COLUMBUS (WCMH) — Nineteen states across the country have ramped up their battle against the spread of the measles outbreak.
Since the beginning of the year, the Centers for Disease Control and Prevention has confirmed 465 cases in the U.S.
New York City is the latest to declare a public health emergency with 285 confirmed cases. Officials say there is no outbreak in Ohio and they want to keep it that way.
Health officials say those cases that were reported in New York are mainly in the ultra-Orthodox Jewish community. Columbus Public Health officials have started speaking with local members of that community about the importance of vaccinations.
More than ever, health officials are encouraging families to get their children vaccinated for measles if they have not done so already.
“The reason we are seeing a lot of this outbreak is because kids are not getting vaccinated at the rate that they use to years ago,” said Dr. Ben Bring, family medicine doctor at Dublin Methodist Hospital.
Measles vaccination rates are on a downward slide statewide, according to the state’s health department.

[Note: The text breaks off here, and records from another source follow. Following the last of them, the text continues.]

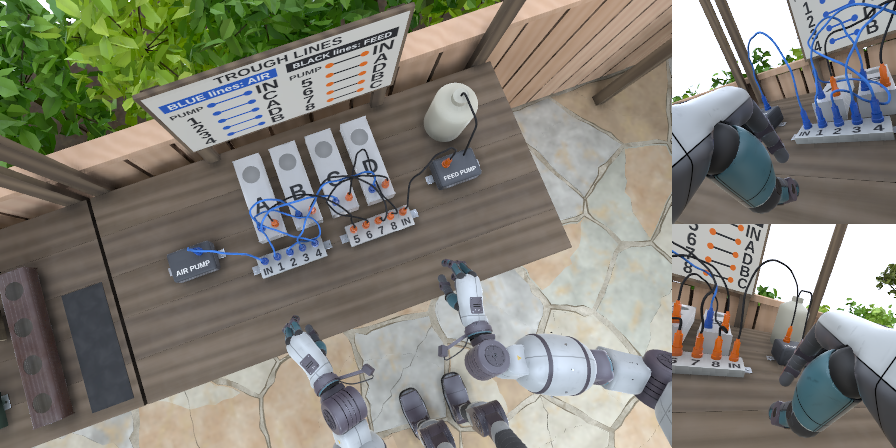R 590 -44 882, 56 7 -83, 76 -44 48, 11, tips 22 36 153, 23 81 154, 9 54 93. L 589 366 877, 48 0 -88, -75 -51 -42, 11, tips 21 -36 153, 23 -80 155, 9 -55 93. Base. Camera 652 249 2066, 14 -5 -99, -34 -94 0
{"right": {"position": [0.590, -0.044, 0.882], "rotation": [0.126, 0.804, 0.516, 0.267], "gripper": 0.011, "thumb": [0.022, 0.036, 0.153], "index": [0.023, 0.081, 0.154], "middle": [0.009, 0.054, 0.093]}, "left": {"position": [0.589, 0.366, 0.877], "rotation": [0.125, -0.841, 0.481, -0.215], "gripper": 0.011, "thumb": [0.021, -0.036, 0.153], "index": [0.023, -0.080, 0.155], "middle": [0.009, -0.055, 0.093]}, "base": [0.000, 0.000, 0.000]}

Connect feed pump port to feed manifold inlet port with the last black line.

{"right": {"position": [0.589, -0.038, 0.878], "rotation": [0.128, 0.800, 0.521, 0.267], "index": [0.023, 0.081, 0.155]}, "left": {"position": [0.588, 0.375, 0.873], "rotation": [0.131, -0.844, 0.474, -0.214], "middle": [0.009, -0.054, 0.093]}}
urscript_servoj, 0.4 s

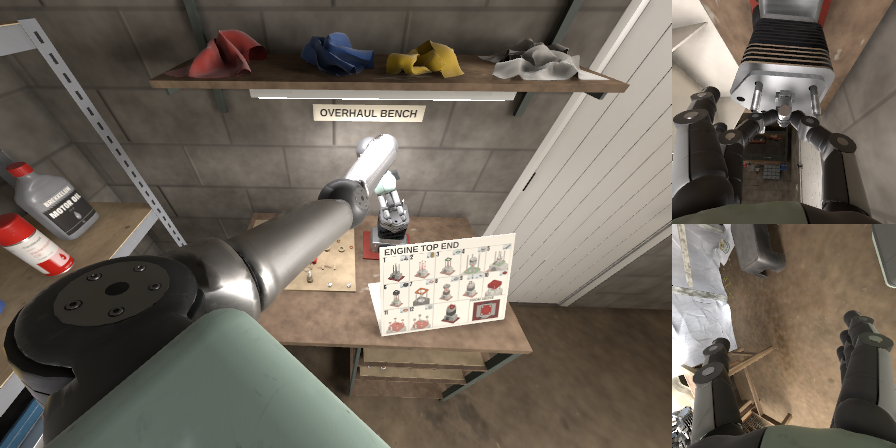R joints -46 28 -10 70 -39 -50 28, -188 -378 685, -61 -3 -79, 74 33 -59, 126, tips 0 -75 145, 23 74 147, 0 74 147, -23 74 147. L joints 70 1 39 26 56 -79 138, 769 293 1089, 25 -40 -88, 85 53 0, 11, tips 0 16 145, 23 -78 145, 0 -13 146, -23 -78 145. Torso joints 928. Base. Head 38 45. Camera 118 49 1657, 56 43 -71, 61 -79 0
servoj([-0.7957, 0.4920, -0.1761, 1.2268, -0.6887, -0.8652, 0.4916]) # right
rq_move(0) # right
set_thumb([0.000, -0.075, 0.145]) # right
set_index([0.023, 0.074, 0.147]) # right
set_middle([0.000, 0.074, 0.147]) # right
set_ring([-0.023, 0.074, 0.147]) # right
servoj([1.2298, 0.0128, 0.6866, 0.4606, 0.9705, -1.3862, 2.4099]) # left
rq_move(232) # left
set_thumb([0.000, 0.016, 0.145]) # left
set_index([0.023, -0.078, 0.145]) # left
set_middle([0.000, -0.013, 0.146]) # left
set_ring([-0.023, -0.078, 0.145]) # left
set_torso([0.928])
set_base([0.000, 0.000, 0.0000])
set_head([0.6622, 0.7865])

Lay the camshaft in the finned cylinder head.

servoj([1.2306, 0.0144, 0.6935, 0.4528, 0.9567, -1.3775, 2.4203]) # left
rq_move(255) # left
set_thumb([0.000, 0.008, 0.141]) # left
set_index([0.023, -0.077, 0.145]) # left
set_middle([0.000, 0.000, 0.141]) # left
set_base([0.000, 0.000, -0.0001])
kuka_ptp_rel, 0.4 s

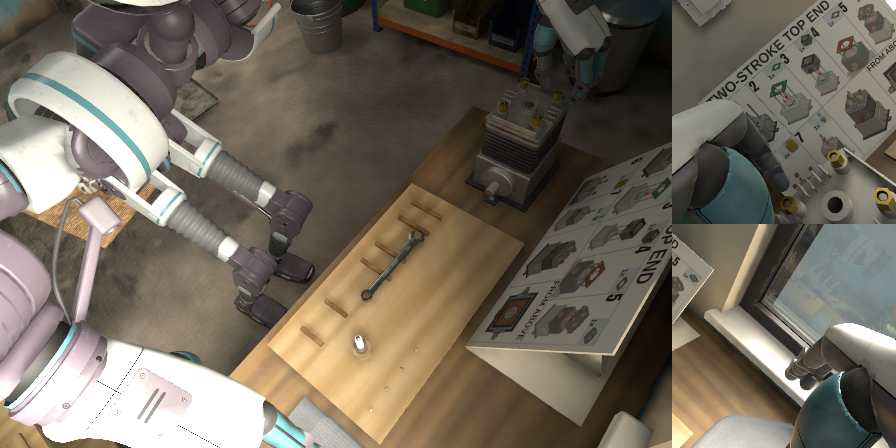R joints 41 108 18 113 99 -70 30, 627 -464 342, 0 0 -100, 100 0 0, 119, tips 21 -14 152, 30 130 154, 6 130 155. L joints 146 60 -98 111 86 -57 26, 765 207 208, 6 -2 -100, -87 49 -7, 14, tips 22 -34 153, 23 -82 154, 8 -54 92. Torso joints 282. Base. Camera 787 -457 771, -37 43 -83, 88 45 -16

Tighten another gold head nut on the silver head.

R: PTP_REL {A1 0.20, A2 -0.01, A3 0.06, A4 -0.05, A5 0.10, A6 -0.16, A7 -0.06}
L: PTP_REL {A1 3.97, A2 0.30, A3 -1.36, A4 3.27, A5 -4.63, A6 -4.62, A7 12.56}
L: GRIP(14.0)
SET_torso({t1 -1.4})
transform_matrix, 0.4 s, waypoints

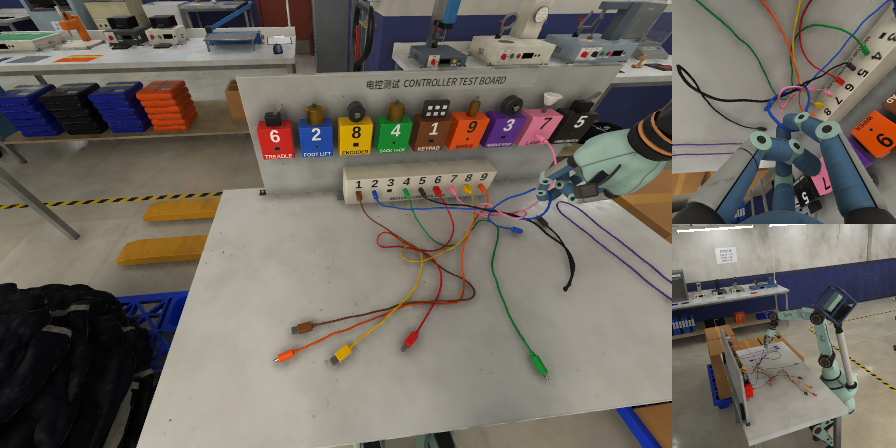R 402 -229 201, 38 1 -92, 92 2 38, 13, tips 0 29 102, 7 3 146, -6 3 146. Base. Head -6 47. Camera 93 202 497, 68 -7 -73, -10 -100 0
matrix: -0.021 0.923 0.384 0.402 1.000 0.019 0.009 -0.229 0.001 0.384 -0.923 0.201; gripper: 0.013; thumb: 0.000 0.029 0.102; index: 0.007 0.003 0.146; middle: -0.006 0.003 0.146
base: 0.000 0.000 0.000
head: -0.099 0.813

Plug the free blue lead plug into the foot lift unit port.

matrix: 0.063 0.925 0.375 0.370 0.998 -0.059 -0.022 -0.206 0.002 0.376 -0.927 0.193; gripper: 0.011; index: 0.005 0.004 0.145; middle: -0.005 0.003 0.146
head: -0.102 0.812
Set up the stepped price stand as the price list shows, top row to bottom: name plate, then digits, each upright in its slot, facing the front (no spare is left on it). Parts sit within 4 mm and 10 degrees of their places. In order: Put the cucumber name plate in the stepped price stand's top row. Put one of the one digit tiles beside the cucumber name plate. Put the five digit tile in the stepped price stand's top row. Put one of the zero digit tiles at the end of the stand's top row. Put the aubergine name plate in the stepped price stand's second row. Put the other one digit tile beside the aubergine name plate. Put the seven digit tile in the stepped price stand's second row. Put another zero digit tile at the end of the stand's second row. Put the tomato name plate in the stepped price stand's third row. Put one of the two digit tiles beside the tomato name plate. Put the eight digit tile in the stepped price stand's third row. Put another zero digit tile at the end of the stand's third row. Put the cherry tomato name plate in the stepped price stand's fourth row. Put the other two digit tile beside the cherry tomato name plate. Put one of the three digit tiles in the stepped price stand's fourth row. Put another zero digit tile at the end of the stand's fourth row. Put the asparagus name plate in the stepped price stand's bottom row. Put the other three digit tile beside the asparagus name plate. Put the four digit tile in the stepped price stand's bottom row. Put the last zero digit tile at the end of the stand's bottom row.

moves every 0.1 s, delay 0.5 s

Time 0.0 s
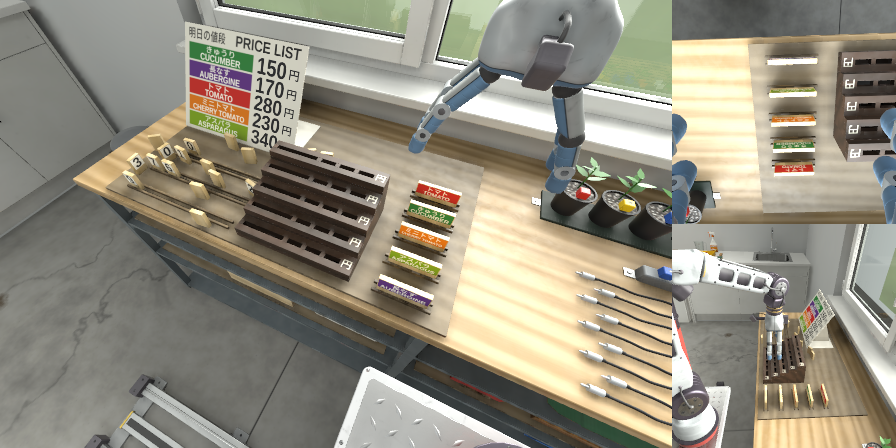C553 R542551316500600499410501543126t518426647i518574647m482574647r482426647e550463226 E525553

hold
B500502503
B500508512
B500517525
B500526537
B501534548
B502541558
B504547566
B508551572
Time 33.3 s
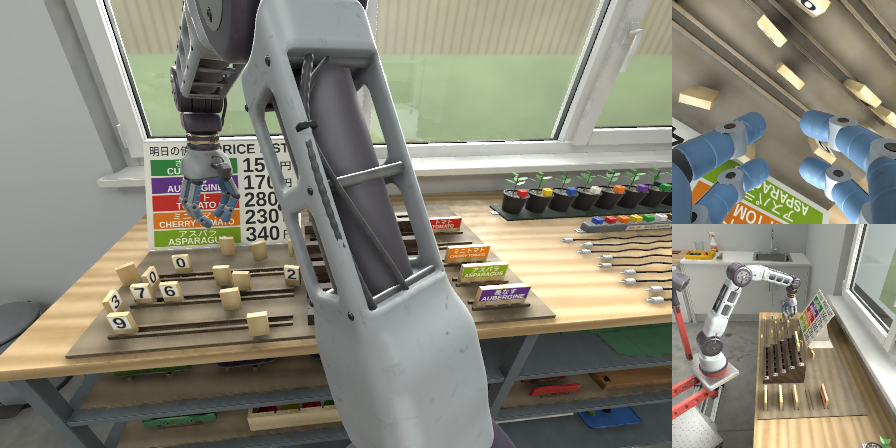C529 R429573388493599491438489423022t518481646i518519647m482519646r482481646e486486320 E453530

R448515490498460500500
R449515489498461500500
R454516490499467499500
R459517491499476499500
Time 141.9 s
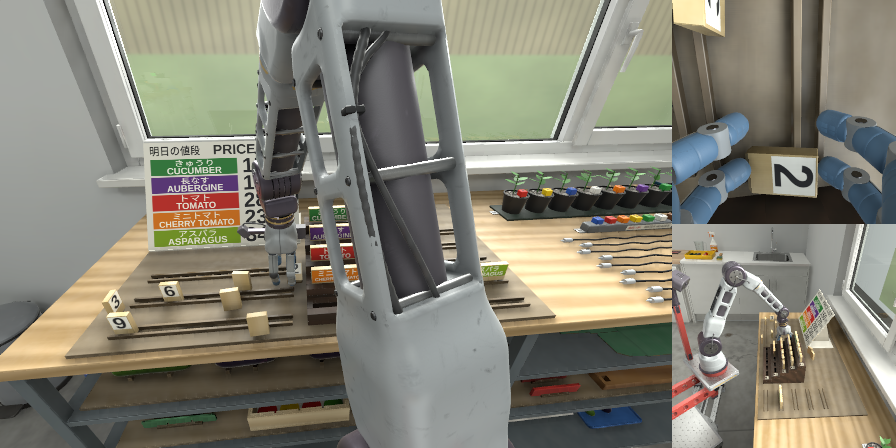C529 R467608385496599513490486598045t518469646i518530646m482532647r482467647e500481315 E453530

Ohio’s measles vaccination rate stood at 88-percent in 2017. That is well below the 95-percent the last time Ohio had a measles outbreak in 2014 – which resulted in 300 cases in the Amish community
outside of Columbus.
“You go out to public places, you travel, you go on airplanes and you don’t know where other people have been either. Nowadays, we live in such a small world. With the way global travel is, you can be exposed to this virus. It is very highly contagious,” said Bring.
The last reported case of the measles in Columbus was in 2001. Health officials say a 24-year-old female traveling abroad brought the virus back into the state.
The highly contagious virus is spread through the air when an infected person coughs or sneezes.
Doctors say it is important for children to receive the vaccine.